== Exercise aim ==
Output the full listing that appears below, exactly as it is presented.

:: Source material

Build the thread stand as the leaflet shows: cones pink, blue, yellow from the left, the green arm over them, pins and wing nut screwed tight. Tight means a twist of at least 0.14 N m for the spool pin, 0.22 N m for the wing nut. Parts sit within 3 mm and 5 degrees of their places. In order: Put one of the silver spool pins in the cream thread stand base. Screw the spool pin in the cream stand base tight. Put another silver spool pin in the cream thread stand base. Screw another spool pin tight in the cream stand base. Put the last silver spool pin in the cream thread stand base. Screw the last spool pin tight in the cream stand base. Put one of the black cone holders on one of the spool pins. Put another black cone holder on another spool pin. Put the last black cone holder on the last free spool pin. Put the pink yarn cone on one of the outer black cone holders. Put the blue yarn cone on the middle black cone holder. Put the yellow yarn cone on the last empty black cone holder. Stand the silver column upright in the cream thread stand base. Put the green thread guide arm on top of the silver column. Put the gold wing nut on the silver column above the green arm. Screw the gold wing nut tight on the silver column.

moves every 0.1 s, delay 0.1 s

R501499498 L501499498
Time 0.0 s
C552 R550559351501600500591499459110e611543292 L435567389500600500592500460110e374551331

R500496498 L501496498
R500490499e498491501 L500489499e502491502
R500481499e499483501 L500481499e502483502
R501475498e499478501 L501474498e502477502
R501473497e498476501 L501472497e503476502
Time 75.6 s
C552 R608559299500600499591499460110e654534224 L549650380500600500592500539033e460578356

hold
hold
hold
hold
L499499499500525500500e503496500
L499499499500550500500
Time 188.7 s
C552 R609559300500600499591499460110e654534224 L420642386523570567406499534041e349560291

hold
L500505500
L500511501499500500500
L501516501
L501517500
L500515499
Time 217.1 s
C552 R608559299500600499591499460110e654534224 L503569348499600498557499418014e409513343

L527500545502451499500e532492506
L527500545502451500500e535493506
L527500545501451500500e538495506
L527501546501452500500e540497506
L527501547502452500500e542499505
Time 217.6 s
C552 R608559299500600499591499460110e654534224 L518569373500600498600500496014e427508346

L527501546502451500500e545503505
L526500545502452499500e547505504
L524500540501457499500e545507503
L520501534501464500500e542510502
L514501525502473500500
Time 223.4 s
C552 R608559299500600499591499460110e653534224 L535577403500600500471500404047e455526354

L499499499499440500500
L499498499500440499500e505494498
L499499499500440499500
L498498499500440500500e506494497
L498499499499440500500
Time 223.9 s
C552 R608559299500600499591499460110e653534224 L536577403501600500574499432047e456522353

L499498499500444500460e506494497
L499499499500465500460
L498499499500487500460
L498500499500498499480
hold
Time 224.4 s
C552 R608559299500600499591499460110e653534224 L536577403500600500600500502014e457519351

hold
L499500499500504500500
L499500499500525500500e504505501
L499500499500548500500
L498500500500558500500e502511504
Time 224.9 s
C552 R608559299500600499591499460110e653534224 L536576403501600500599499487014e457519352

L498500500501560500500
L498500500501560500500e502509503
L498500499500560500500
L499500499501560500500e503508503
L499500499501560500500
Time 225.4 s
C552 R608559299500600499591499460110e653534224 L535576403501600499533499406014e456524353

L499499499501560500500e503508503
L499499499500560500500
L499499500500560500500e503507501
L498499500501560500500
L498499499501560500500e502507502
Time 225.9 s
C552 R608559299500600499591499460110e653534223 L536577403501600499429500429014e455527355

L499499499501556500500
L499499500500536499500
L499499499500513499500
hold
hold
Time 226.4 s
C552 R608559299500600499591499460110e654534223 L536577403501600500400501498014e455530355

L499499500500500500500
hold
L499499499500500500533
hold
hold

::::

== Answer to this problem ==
Build the thread stand as the leaflet shows: cones pink, blue, yellow from the left, the green arm over them, pins and wing nut screwed tight. Tight means a twist of at least 0.14 N m for the spool pin, 0.22 N m for the wing nut. Parts sit within 3 mm and 5 degrees of their places. In order: Put one of the silver spool pins in the cream thread stand base. Screw the spool pin in the cream stand base tight. Put another silver spool pin in the cream thread stand base. Screw another spool pin tight in the cream stand base. Put the last silver spool pin in the cream thread stand base. Screw the last spool pin tight in the cream stand base. Put one of the black cone holders on one of the spool pins. Put another black cone holder on another spool pin. Put the last black cone holder on the last free spool pin. Put the pink yarn cone on one of the outer black cone holders. Put the blue yarn cone on the middle black cone holder. Put the yellow yarn cone on the last empty black cone holder. Stand the silver column upright in the cream thread stand base. Put the green thread guide arm on top of the silver column. Put the gold wing nut on the silver column above the green arm. Screw the gold wing nut tight on the silver column.

moves every 0.1 s, delay 0.1 s

R501499498 L501499498
Time 0.0 s
C552 R550559351501600500591499459110e611543292 L435567389500600500592500460110e374551331

R500496498 L501496498
R500490499e498491501 L500489499e502491502
R500481499e499483501 L500481499e502483502
R501475498e499478501 L501474498e502477502
R501473497e498476501 L501472497e503476502
Time 75.6 s
C552 R608559299500600499591499460110e654534224 L549650380500600500592500539033e460578356

hold
hold
hold
hold
L499499499500525500500e503496500
L499499499500550500500
Time 188.7 s
C552 R609559300500600499591499460110e654534224 L420642386523570567406499534041e349560291

hold
L500505500
L500511501499500500500
L501516501
L501517500
L500515499
Time 217.1 s
C552 R608559299500600499591499460110e654534224 L503569348499600498557499418014e409513343

L527500545502451499500e532492506
L527500545502451500500e535493506
L527500545501451500500e538495506
L527501546501452500500e540497506
L527501547502452500500e542499505
Time 217.6 s
C552 R608559299500600499591499460110e654534224 L518569373500600498600500496014e427508346

L527501546502451500500e545503505
L526500545502452499500e547505504
L524500540501457499500e545507503
L520501534501464500500e542510502
L514501525502473500500
Time 223.4 s
C552 R608559299500600499591499460110e653534224 L535577403500600500471500404047e455526354

L499499499499440500500
L499498499500440499500e505494498
L499499499500440499500
L498498499500440500500e506494497
L498499499499440500500
Time 223.9 s
C552 R608559299500600499591499460110e653534224 L536577403501600500574499432047e456522353

L499498499500444500460e506494497
L499499499500465500460
L498499499500487500460
L498500499500498499480
hold
Time 224.4 s
C552 R608559299500600499591499460110e653534224 L536577403500600500600500502014e457519351

hold
L499500499500504500500
L499500499500525500500e504505501
L499500499500548500500
L498500500500558500500e502511504
Time 224.9 s
C552 R608559299500600499591499460110e653534224 L536576403501600500599499487014e457519352

L498500500501560500500
L498500500501560500500e502509503
L498500499500560500500
L499500499501560500500e503508503
L499500499501560500500
Time 225.4 s
C552 R608559299500600499591499460110e653534224 L535576403501600499533499406014e456524353

L499499499501560500500e503508503
L499499499500560500500
L499499500500560500500e503507501
L498499500501560500500
L498499499501560500500e502507502
Time 225.9 s
C552 R608559299500600499591499460110e653534223 L536577403501600499429500429014e455527355

L499499499501556500500
L499499500500536499500
L499499499500513499500
hold
hold
Time 226.4 s
C552 R608559299500600499591499460110e654534223 L536577403501600500400501498014e455530355

L499499500500500500500
hold
L499499499500500500533
hold
hold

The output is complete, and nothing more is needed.